In een referendum wordt altijd het populaire beleid gekozen en de bureaucraat kiest het beleid dat hem goeddunkt. Als hij congruent is, is
dat het goede beleid. Een politicus met een grote machtslust wil herkozen worden en voert dus in de eerste periode populair beleid en
kiest in de tweede het beleid dat hem goeddunkt. Deze mengvorm is altijd slechter dan één van de andere alternatieven. Een politicus met
een beperkte machtslust kiest al in de eerste periode wat hem goeddunkt. Dat lijkt niet zo mooi maar dat kan het wel zijn: hij kiest immers
het goede beleid als hij congruent is. Op basis van die keuze kunnen de kiezers inschatten of hij congruent is. Is hij dat niet, dan wordt
hij niet herkozen. Wegsturen is niet mogelijk bij een bureaucraat.
Als de kiezer wel kan bepalen of het beleid werkelijk goed was, heeft het herverkiezingmotief ook invloed op de keuzes die politici maken.
De machtslust moet dan wel groot zijn, anders heeft de extra informatie geen invloed. Doordat kiezers kunnen bepalen of het gevoerde
beleid al dan niet goed was, gaat de politicus in de eerste periode vaker het goede beleid voeren.

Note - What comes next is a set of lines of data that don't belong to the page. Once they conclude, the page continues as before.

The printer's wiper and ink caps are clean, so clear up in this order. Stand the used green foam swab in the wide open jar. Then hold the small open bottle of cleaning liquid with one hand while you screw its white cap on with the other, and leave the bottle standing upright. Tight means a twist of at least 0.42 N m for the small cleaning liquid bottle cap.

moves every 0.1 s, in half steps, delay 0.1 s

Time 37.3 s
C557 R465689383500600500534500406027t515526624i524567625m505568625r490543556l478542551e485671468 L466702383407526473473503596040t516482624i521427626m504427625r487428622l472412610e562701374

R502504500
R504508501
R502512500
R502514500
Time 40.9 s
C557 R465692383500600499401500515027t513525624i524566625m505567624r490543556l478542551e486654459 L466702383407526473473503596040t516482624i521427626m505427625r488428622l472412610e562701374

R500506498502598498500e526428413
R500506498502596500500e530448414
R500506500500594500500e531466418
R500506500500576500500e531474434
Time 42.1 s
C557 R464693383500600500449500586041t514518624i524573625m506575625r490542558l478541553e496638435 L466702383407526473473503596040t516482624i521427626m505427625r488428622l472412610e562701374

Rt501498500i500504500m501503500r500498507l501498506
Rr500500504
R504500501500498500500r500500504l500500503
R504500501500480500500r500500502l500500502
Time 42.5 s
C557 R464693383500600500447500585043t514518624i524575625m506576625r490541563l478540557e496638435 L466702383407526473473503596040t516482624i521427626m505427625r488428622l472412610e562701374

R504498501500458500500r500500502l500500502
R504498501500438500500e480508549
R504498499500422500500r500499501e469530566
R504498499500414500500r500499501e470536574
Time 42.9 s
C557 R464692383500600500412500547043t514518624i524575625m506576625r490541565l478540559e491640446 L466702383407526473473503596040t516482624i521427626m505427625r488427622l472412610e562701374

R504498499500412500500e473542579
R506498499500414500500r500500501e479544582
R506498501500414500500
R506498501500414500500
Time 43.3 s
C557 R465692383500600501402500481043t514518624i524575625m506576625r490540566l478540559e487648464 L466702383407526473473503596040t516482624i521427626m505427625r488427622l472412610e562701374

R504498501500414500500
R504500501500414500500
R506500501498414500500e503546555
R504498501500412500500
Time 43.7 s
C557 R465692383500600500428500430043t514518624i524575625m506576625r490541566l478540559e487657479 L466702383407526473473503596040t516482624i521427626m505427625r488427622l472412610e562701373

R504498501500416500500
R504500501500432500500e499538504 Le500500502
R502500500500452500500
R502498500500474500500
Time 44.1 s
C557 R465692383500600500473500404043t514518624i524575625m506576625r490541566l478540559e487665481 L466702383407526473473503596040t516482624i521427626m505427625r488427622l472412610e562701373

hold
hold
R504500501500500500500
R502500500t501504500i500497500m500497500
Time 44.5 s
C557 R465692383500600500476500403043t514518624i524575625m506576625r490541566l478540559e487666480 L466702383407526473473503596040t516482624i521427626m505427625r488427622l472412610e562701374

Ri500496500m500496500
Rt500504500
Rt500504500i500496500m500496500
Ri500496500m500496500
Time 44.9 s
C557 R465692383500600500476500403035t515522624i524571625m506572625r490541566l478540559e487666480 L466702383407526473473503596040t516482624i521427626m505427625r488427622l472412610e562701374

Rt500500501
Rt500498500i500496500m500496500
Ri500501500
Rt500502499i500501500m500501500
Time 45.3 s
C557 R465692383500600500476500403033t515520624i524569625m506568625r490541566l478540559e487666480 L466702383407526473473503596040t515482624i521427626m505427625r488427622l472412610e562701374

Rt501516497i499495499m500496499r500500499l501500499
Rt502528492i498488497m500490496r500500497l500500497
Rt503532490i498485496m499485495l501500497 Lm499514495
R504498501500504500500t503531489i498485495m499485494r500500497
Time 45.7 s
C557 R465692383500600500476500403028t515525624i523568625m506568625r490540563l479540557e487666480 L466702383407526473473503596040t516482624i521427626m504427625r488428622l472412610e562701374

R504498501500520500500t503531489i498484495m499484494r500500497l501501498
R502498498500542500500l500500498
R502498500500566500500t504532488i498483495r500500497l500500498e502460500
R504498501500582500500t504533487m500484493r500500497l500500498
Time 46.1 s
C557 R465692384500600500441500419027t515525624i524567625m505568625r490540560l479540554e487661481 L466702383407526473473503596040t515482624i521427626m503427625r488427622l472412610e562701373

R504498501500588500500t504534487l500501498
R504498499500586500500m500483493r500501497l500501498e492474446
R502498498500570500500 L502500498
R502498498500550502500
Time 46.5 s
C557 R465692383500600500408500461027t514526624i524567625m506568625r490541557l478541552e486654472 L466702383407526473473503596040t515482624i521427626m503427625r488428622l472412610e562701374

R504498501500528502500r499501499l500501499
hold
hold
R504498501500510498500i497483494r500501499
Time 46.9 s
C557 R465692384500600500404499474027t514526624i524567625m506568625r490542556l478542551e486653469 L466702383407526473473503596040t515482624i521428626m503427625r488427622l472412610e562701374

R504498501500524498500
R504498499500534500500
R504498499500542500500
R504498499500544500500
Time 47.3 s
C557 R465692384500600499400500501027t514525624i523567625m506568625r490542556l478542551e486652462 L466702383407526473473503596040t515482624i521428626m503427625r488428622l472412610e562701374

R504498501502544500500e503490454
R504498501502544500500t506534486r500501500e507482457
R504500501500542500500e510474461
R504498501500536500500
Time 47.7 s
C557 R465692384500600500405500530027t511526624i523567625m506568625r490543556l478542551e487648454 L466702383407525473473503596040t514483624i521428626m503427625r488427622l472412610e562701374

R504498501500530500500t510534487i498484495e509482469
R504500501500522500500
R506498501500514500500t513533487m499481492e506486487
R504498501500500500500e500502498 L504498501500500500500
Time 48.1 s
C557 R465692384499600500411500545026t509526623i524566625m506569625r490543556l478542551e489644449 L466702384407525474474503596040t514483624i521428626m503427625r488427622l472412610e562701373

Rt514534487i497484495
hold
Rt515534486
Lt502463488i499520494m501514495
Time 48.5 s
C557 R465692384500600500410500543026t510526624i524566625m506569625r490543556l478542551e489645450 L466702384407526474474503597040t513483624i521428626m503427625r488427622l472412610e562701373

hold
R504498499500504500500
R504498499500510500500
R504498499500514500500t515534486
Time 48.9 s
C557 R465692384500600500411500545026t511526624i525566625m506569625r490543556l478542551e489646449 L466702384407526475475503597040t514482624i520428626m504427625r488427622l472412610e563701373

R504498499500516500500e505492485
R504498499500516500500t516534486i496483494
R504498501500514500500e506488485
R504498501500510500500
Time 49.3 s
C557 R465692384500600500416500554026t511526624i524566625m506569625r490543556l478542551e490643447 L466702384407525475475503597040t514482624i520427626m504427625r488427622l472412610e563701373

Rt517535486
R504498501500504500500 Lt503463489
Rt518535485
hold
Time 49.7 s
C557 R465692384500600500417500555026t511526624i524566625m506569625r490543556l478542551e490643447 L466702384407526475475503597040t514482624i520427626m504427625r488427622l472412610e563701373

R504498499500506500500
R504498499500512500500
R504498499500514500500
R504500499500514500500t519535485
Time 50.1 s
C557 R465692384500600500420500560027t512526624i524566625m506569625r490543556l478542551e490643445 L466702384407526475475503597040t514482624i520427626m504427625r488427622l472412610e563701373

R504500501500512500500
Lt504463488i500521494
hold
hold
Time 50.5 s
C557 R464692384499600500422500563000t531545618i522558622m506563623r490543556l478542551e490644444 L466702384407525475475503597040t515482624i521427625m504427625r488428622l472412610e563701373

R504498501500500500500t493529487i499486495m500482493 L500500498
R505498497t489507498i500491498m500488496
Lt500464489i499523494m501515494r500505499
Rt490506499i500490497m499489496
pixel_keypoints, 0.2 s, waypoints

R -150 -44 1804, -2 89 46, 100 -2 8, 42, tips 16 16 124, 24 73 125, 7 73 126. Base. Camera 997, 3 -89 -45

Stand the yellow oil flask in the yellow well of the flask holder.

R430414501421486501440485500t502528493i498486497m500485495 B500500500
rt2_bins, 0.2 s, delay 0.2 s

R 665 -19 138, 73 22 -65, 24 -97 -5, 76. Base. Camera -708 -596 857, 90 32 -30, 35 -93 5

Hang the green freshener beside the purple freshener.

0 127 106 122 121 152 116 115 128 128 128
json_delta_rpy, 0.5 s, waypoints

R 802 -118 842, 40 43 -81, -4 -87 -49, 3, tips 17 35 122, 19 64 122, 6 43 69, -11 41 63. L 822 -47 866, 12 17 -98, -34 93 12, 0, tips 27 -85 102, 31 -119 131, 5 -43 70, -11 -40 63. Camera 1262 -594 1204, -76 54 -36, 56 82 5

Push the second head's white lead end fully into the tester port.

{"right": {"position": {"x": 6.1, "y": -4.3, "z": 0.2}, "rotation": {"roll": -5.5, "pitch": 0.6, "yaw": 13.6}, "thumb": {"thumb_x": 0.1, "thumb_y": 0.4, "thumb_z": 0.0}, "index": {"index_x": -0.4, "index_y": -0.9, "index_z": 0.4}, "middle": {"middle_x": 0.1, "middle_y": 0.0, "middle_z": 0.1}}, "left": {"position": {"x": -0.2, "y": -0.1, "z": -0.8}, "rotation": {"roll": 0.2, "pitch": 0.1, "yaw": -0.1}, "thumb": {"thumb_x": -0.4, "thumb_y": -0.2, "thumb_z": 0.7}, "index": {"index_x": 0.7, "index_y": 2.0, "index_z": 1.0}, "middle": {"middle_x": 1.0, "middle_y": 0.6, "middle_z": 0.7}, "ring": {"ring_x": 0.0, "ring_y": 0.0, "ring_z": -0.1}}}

Wanneer moet een minister nu verantwoordelijk worden gesteld en wanneer niet? Bij ingewikkelde zaken is het beter een bureaucraat aan
te stellen (de risico’s van genetisch gemanipuleerd voedsel) en voor ethische vragen is een politicus of een referendum te prefereren
(abortus). Echter, zowel het referendum als de politicus zijn geneigd de belangen van minderheden onvoldoende mee te wegen. Als die
belangen relatief groot zijn (het recht op homoseksuele contacten), is de rechter de betere beslisser.

Richard Nahuis

Literatuur
Interdepartementaal Beleidsonderzoek (2003-2004) Een herkenbare staat: investeren in de overheid. Rapport van de werkgroep
Verzelfstandigde Organisaties op Rijksniveau, nr. 1.
Tirole, J. & E. Maskin (2004) The Politician and The Judge: Accountability in Government. American Economic Review, 94, 4, september.